Common Reasons for Summertime Stress in Teachers (according to teachers on social media)
- Money – during the summer, so many of us take trips and visit family, but for teachers, the teacher 10-month income option can mean tightening belts during the summer and missing out on all of the fun.
- Human Interaction – during the school year teachers are surrounded by students, parents and administrators. While we’re sure they long for a little peace and quiet during the school year, summer can be a little too quiet for many.
- Purpose – teachers have so much purpose during the school year that the less structured days of summer can lead to anxiety.
But it isn’t just social media talking about summertime depression. According to WebMD’s article Tips for Summer Depression, “Especially hard is that you feel like you’re supposed to be having a great time. Everyone else seems so happy splashing in the water and sweating in their lawn chairs. So why can’t you?”
Beating the Summer Blues. Tips for Teachers, By Teachers
“I opted in to get pay checks year round. The first summer I didn’t and it wasn’t easy, but now I love summers.”
“I grew really close to some coworkers this year though so I’m gonna try to see them twice a week. The rest of my friends are still working but I will try to see my teacher friends more often”
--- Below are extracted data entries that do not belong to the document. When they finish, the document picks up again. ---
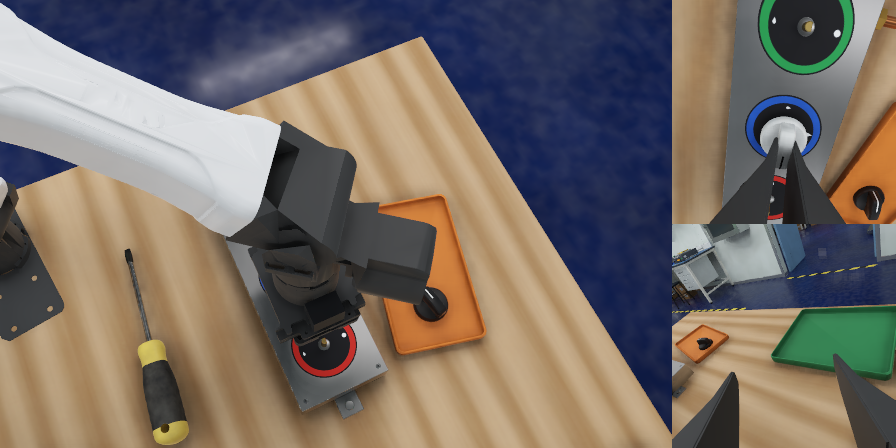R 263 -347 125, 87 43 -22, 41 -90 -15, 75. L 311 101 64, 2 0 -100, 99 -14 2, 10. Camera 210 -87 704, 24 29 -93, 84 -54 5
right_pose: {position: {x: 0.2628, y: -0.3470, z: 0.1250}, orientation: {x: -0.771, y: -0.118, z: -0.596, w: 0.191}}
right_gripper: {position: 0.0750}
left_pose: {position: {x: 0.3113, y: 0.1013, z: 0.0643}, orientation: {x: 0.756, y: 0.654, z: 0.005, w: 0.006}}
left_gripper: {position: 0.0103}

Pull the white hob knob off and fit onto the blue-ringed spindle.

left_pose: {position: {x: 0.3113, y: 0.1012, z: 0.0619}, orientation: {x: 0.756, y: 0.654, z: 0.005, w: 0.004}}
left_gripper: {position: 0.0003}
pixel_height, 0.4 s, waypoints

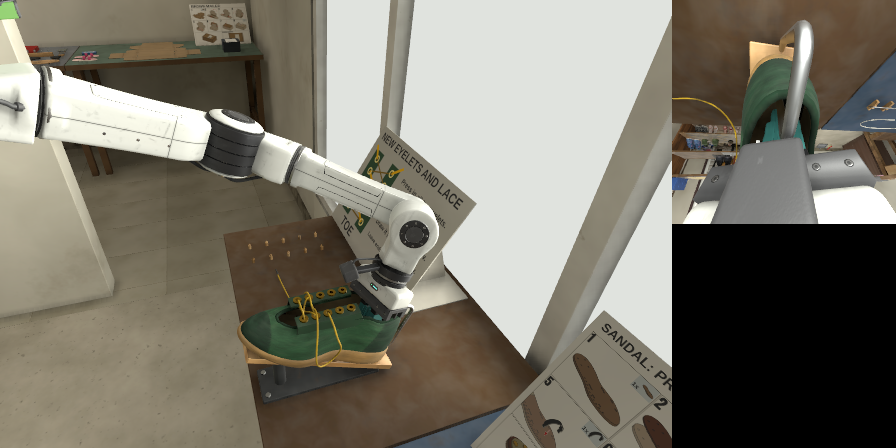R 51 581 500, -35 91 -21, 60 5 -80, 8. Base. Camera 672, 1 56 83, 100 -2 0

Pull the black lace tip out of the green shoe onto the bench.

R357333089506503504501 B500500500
Beating the Summer Blues. Tips from the Experts
WebMD has some simple tips for summertime depression:
- If you feel you need help, get help. “Even if your depression will resolve in September, that’s no reason to ignore it in June.”
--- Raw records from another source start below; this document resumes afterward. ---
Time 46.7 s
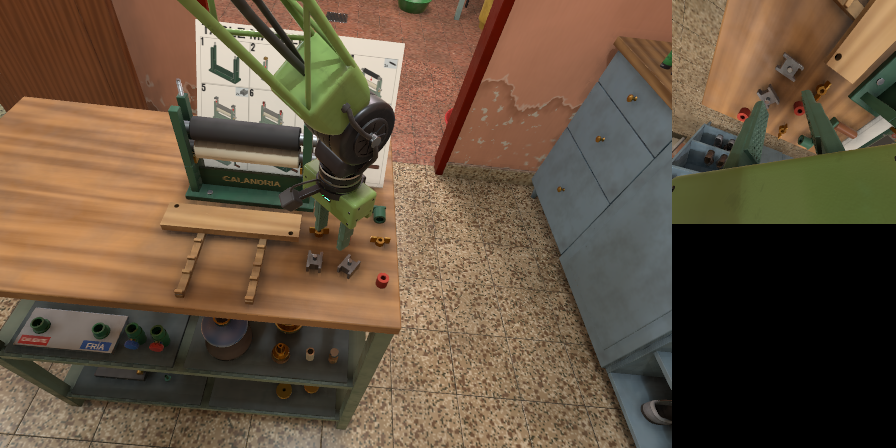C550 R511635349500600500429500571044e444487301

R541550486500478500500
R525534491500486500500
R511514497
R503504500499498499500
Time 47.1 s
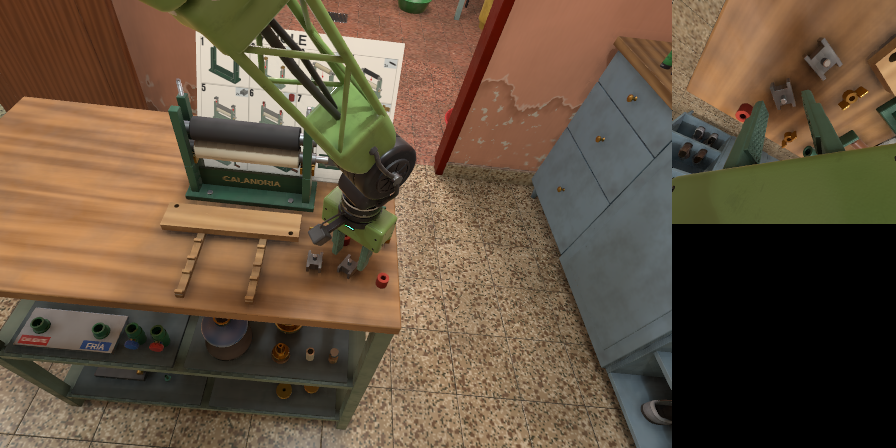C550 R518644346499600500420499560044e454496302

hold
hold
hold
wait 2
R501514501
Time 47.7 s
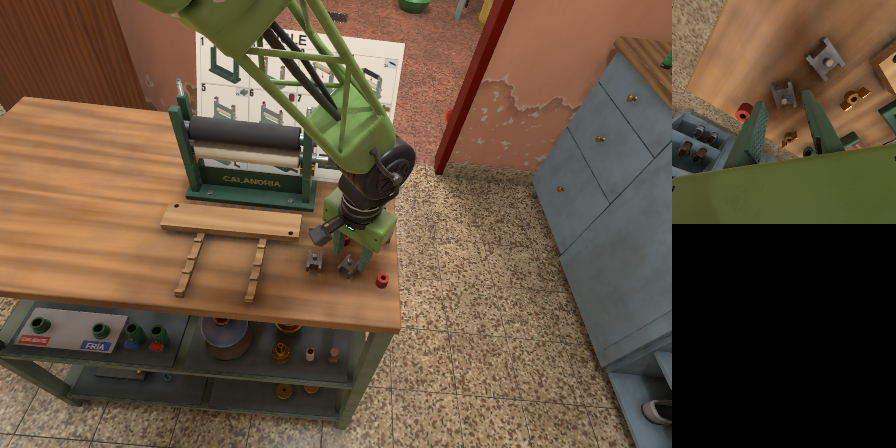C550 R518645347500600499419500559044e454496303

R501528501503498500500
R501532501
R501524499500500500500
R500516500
- Take care of yourself. Make sure you’re sleeping enough and getting exercise – just don’t overdo it. “Don’t kick off the summer with a frenzy of dieting and exercise in order to fit into last year’s bathing suit. It’s bound to make you unhappy and anxious.”
- Plan carefully. Don’t do things just because you feel like “everyone is doing them”. Think carefully about what you want out of the summer and what’s going to be the most rewarding use of your time.
To get connected on this topic, you can follow #SeasonalAffectiveDisorder on Twitter, Seasonal Affective Disorder on Pinterest, or the Summer SAD group on Facebook. And, here are 10 Summer Depression Busters. Summer can be a rewarding time for teachers, but if you’re feeling down or stressed, know that you’re not alone.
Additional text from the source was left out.